In the first demonstration, conducted on 40 acres at JayMar Farms, the field was divided into three sections: one section was treated with chemical fungicides alone, the second section was treated with the BVT system and the same chemical program used in the first section, while in the third section the BVT system was used with a 50 per cent reduction in the chemical sprays.
  • The two sections with the BVT system had statistically significant reductions in incidence of botrytis gray mold (3 per cent vs 13 per cent)
  • The section where the BVT system was used with a 50 per cent reduction of the chemical fungicides had the best marketable yield, 26 per cent better yield than chemicals alone in direct comparisons
  • The section where the BVT system was used together with the full chemical program produced a 6 per cent higher yield than where the chemicals were used alone in direct comparisons
The second grower demonstration was conducted on 20 acres with three sections: one section was treated with chemical fungicides alone, while the other two were treated with the BVT system in addition to the chemical fungicide program.
  • All sections of the field had low levels of botrytis gray mold
  • The two sections where the BVT system was used produced 6 per cent and 24 per cent more marketable yield respectively than chemical fungicides alone
  • On average for the season, plants in the sections where the BVT system was used produced 11 per cent more berries per plot compared against the chemical fungicide section
The third grower demonstration was conducted on 10 acres with two sections: one with a chemical program, and the other with the BVT system plus the same chemical program.
  • Both sections of the field had low levels of incidence of the botrytis disease
  • The section with the BVT system had a 29 per cent higher marketable yield across two observations when compared against the chemical only section
The Company is continuing to successfully execute on its documented growth strategy while driving towards commercialization of its proprietary system.
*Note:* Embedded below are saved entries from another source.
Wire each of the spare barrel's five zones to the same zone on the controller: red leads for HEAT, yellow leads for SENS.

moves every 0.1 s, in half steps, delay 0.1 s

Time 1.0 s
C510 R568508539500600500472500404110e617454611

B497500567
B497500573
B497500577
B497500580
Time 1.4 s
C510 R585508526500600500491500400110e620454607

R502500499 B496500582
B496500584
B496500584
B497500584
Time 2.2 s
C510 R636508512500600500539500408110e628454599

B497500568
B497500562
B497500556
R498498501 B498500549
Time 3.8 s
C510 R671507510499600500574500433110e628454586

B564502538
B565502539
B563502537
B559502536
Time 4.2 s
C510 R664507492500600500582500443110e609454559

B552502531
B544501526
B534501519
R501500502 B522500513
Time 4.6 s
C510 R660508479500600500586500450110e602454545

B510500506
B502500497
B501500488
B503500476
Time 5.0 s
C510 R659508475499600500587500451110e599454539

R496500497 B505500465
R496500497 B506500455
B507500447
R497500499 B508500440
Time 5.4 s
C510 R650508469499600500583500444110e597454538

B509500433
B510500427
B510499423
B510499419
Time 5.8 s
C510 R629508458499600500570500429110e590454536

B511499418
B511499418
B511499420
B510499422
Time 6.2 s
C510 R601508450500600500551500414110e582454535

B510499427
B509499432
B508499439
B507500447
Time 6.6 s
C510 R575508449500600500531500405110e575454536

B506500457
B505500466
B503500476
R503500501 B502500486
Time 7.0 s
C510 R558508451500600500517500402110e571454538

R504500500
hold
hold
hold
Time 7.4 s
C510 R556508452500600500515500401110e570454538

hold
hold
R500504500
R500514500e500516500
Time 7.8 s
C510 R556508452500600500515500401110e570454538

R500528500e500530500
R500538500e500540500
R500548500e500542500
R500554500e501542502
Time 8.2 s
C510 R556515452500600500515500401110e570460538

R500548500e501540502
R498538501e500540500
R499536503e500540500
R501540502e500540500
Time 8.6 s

BVT is selectively expanding its market opportunities while continuing towards securing U.S. Environmental Protection Agency (EPA) regulatory approval of its BVT-CR7 beneficial microbe.

In the next six months, the Company will complete its go to market planning for the commercial launch including finalizing the business model, pricing and distribution partnerships, and is planning trials in additional crops and countries, including sunflowers in the U.S. and in strawberries and tomatoes in Europe.